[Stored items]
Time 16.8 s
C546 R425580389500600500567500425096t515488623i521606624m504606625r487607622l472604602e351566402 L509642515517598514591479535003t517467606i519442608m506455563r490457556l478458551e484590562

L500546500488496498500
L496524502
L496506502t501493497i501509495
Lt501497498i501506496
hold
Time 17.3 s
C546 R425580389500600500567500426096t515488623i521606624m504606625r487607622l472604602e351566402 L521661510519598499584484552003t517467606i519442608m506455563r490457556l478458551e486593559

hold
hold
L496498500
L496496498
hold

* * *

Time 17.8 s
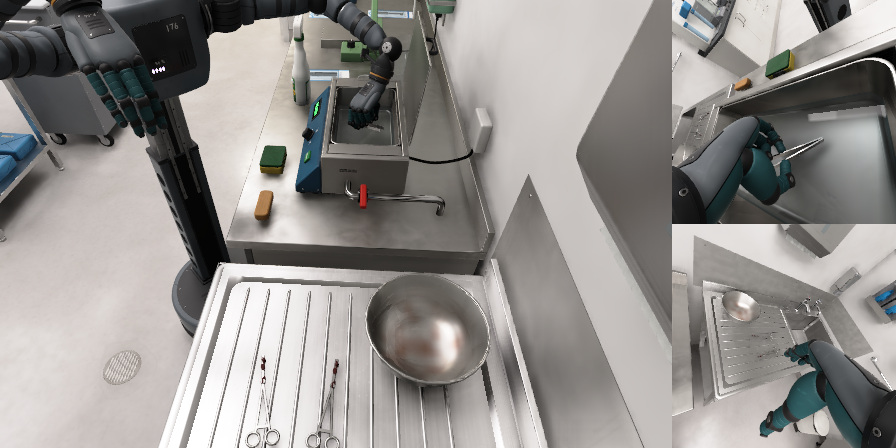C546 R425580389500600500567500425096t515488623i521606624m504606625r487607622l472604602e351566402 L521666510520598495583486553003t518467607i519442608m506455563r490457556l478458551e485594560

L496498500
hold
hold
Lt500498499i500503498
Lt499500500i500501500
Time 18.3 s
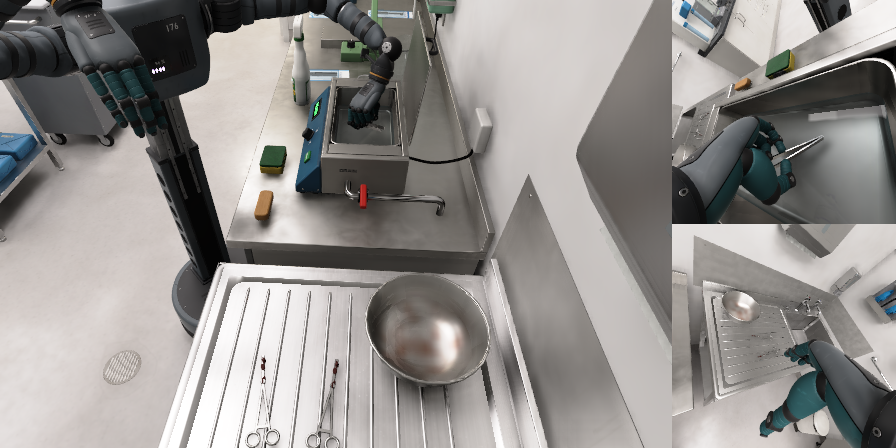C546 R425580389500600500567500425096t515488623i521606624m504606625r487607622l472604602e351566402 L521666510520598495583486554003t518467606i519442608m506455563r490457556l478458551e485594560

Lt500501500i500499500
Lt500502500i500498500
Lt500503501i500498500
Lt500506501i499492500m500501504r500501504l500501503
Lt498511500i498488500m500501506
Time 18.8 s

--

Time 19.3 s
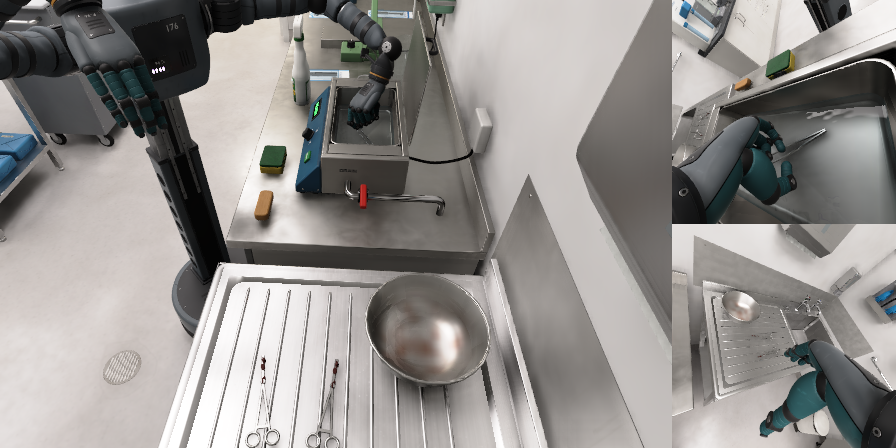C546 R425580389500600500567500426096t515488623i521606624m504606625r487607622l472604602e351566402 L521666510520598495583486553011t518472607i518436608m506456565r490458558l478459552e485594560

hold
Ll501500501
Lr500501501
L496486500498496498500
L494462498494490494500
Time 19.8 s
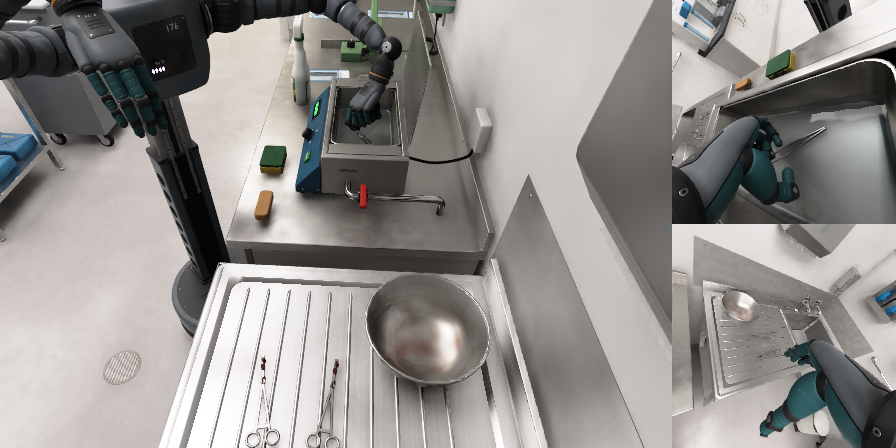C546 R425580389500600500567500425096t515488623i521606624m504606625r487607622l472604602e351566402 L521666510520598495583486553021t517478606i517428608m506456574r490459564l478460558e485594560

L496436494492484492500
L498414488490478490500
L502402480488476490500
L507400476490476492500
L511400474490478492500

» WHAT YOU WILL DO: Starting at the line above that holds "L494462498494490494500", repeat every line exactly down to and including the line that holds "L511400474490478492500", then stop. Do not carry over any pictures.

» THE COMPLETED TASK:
L494462498494490494500
Time 19.8 s
C546 R425580389500600500567500425096t515488623i521606624m504606625r487607622l472604602e351566402 L521666510520598495583486553021t517478606i517428608m506456574r490459564l478460558e485594560

L496436494492484492500
L498414488490478490500
L502402480488476490500
L507400476490476492500
L511400474490478492500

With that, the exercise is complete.